Using AI to improve security

robberAI has found its way into many walks of life, but one of the more interesting areas is in cyber security.  Fujitsu and the University of Electro-Communications are working on algorithms that help with the security of its systems.

The creation of water-tight security plans have traditionally been the preserve of experts who can call upon many years of experience.  There has been a gradual introduction of game theory into the mix however, but the very nature of this meant it was often limited to local issues rather than city-wide as data processing becomes a limiter.

The researchers believe they may have cracked the nut however, with their algorithm able to plan 20 times faster for a 100 node challenge and a whopping 500 times faster for a 200 node challenge.  Even that’s relatively small scale however, as a city the size of Tokyo would have more in the region of 200,000 nodes, which the algorithm can crack in five minutes, versus several days for the previous approaches.

Smarter security

The project initially has more constrained ambitions however, and was born out of a desire to better understand how security in enclosed spaces such as airports and railways can be improved.  The theory was that if we know the escape routes of a criminal, we can better control crime in an environment.

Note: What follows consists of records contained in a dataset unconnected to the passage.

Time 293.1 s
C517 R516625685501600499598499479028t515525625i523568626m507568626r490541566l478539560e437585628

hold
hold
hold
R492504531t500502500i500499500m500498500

Suffice to say, doing this in such complex environments can require huge resources, so the team turned to AI to better optimize the resources they did have.

It forms part of an interesting trend in using AI to improve security.  For instance, I wrote earlier this year about a new Norwegian based project that is using facial recognition technology in airports.  The idea is that rather than going through exhaustive security checks, the technology scans the faces of people inside the airport and automatically runs a security check on them.

Or you have the British start-up that’s using machine learning to do a similar thing inside stores.  They’re tapping into the CCTV footage captured by a retailer and using machine learning to identify criminal behaviors before the individual has left the store.

It’s part of a growing movement to make crime fighting smarter and helping law enforcement agencies make sense of the mountains of data at their disposal.  As systems get more intelligent, it seems to be a trend that will only intensify.

Fujitsu plan to roll out their product commercially sometime in 2017, and it will be fascinating to see how this, and other products fare.